Still, I can’t help wondering if there weren’t a better way to reduce the bulk these cards cause. Cards like 7-Eleven’s Nanaco, Ponta (a subsidiary of Mitsubishi Shoji and partially owned by Lawson’s, Recruit, and JAL) and Tsutaya’s T-point (SoftBank and Family Mart) are advertised as an easy way to earn points, but in truth, they are little more than corporate Japan’s attempt to further consolidate and dominate the market.

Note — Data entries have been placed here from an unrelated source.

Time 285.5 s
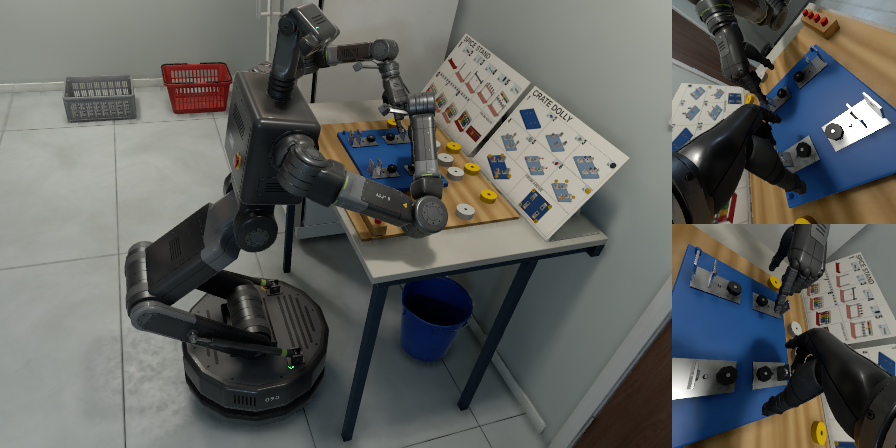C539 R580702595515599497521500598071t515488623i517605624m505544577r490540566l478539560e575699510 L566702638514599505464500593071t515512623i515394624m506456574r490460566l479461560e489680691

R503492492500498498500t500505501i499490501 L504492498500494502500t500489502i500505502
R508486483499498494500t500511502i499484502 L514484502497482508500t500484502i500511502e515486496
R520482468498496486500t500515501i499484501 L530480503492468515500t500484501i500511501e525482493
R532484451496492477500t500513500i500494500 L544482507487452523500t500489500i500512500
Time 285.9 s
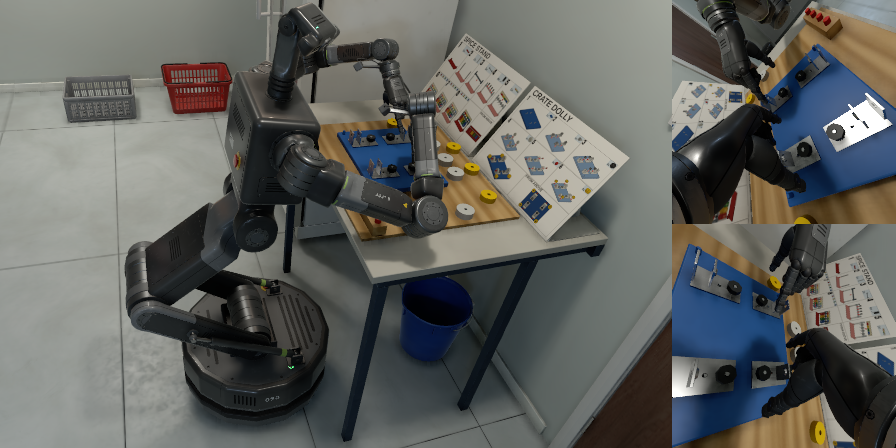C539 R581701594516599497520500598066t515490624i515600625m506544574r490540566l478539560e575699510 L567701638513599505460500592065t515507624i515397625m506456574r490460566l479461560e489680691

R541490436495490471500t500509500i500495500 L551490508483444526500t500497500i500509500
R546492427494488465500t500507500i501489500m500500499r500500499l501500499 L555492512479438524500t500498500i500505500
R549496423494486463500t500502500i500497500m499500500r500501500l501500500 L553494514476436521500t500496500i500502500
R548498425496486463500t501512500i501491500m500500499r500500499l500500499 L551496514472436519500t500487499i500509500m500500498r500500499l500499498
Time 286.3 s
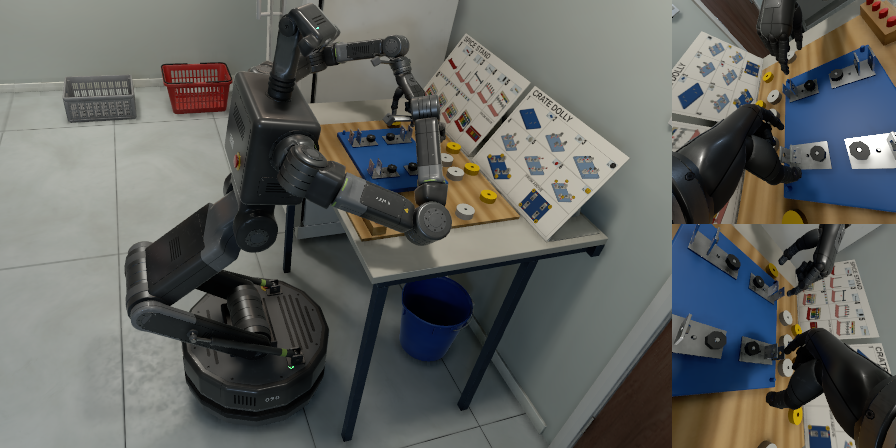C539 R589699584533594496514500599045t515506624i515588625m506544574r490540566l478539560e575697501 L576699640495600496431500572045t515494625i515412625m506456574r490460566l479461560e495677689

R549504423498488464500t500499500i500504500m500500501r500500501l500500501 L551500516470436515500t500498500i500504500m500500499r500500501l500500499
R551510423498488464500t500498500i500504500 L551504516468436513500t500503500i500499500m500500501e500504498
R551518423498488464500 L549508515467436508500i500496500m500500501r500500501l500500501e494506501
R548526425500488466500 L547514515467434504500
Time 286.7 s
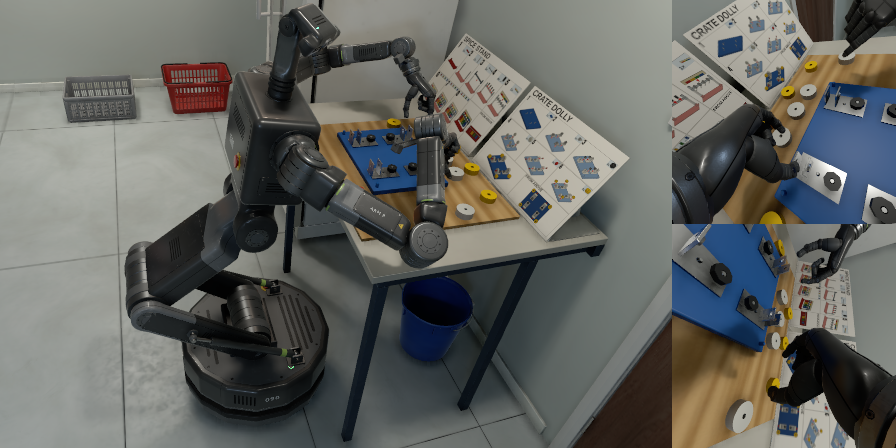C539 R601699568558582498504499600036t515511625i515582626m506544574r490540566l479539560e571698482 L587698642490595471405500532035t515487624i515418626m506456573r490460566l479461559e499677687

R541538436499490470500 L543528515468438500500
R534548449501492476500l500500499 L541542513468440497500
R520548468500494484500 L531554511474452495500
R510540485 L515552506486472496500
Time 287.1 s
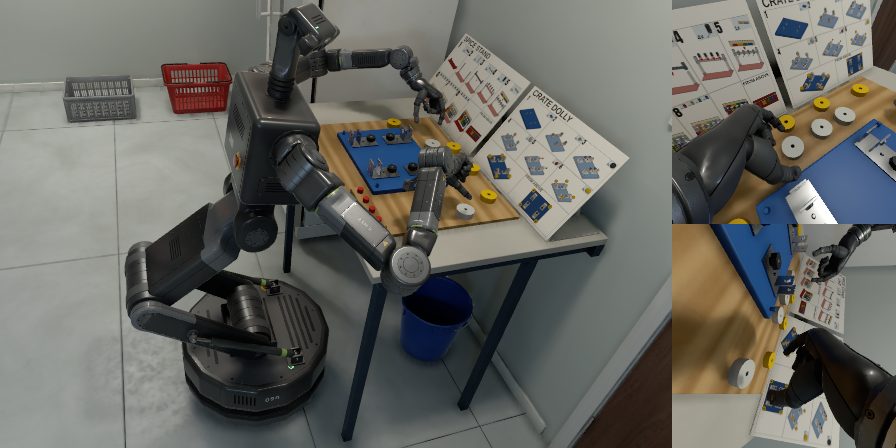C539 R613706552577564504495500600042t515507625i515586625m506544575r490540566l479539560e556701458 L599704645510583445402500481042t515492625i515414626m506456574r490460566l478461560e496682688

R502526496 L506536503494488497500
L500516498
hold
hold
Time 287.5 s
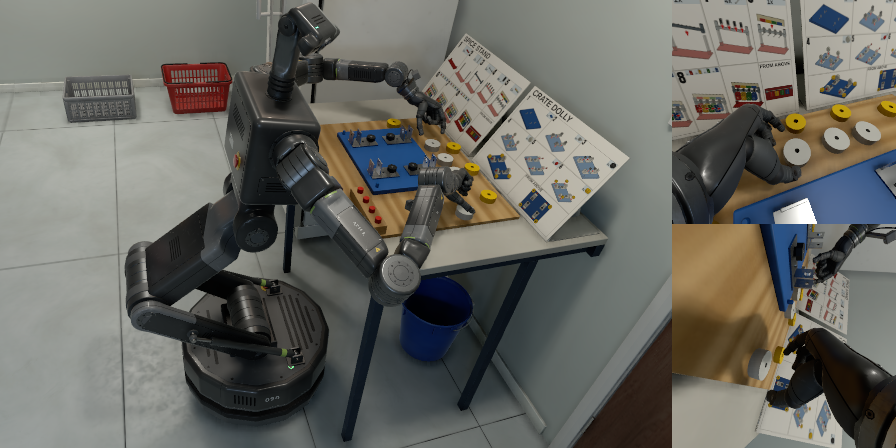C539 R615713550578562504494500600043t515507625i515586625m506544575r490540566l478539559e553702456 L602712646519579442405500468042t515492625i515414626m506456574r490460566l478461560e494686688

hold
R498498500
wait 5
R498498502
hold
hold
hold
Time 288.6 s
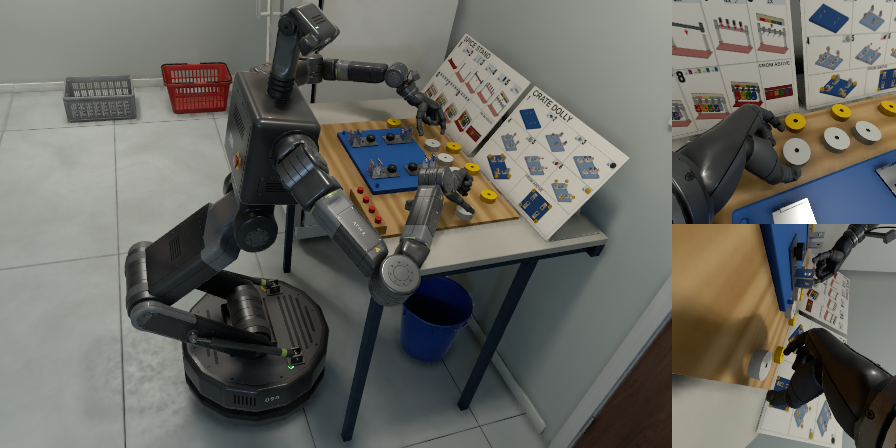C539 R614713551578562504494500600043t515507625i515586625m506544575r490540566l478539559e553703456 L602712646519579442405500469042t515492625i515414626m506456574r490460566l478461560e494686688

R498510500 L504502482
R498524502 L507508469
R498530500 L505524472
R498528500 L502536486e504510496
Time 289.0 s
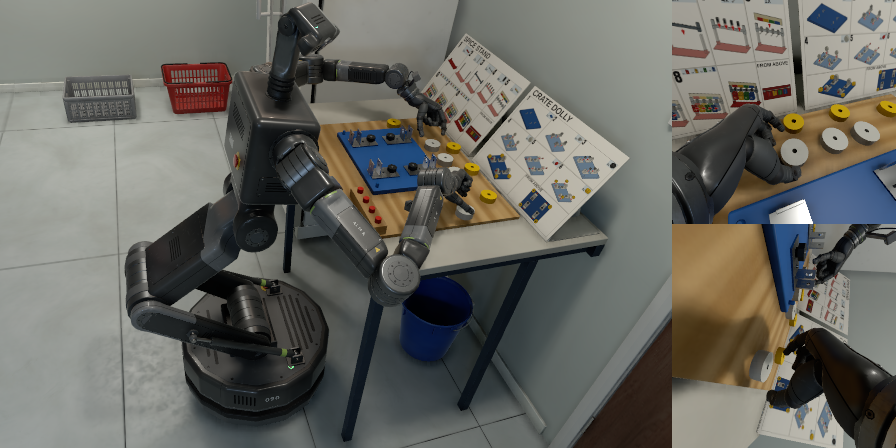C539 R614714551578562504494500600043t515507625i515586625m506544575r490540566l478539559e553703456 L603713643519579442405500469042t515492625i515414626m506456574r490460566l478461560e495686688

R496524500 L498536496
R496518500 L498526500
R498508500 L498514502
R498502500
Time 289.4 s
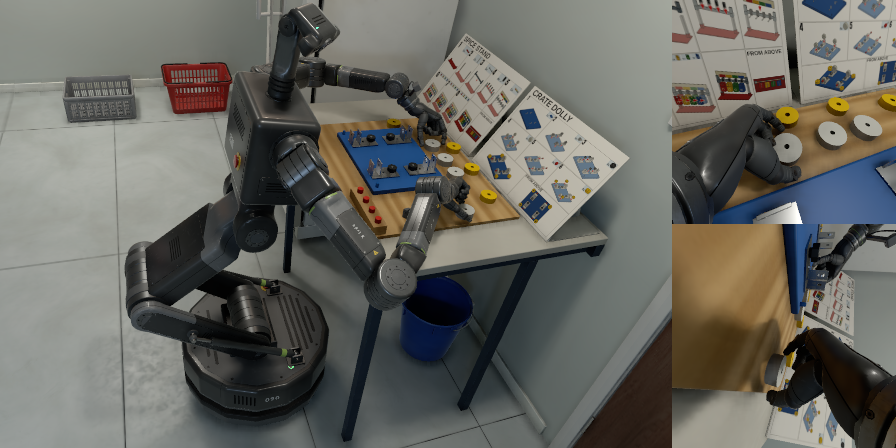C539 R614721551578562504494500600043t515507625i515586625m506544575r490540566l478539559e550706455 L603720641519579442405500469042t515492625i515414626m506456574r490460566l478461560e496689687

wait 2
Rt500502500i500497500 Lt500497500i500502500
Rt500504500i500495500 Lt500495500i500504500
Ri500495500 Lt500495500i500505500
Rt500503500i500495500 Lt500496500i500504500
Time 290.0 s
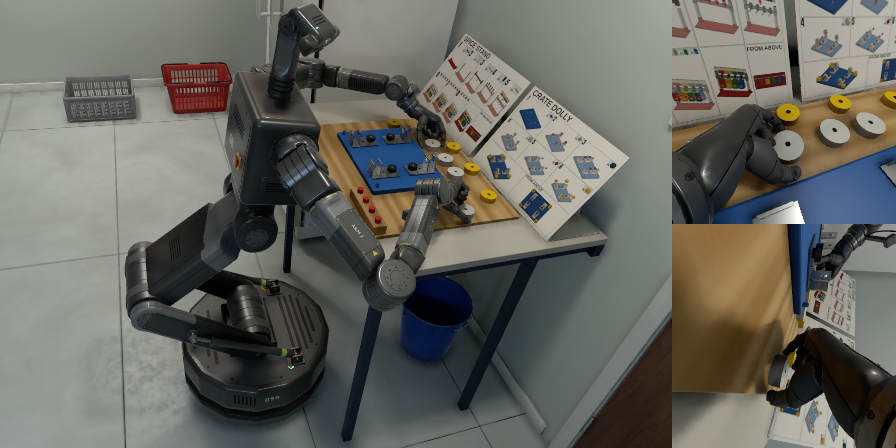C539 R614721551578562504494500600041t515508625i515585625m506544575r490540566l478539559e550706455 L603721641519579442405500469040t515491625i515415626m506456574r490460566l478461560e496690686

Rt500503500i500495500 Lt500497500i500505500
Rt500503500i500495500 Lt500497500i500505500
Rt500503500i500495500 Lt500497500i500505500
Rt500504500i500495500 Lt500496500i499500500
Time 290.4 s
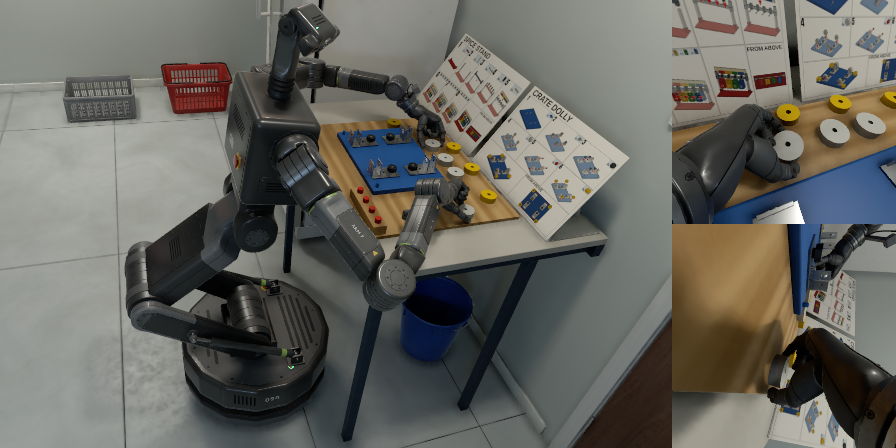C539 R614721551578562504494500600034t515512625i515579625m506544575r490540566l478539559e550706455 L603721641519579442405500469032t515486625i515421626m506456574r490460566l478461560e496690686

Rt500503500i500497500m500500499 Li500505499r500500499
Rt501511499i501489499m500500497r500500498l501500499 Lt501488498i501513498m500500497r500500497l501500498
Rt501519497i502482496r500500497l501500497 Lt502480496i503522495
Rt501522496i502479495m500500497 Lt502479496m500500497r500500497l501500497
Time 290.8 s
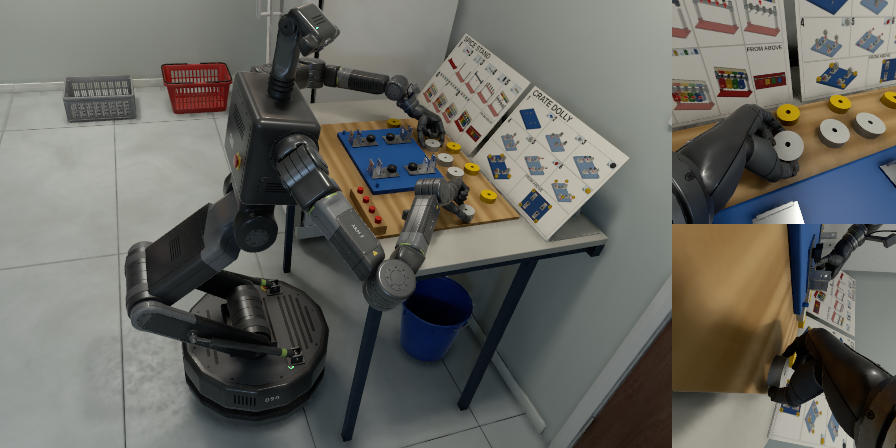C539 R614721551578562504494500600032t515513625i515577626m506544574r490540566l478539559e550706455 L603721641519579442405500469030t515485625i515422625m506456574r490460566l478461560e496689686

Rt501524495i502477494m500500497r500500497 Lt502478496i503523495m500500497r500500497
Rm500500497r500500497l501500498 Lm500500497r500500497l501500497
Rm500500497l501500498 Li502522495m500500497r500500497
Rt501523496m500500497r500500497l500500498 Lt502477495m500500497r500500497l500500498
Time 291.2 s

I have long believed that the best solution would be an app that could hold virtual point cards. A great idea, I’ve been told, but unfortunately, I don’t have the requisite nerd skill set to produce it myself. Apparently, some go-getter has beaten me to it with the Stocard app. The app, however, only works on major loyalty cards. The dozen or so point cards I keep from local interior stores, independent select shops and restaurants still rely heavily on first millennium technology: printed paper, a stamp and ink.

Of the two dozen cards I have in my wallet right now, I would say that only one is truly superfluous — a point card from the Shimokitazawa Shisha Café. I hang on to it as a memento of sorts, a way of keeping track of how many times I have been to Tokyo in recent years. It also serves to motivate myself to get back to the city, sooner before later. Whenever I do travel to Tokyo, I never fail to drop by the café — one of my many home-away-from-homes in the megalopolis — and have a nice long smoke. Now that I’m only one stamp away from completing the card, I’m more eager than ever to hop on a mileage-accruing flight.

I once asked the manager of the shisha café what I’d get when the card was full. “A kiss from me,” was the answer. Not quite what I was hoping for, but more than my T-Point card has given me.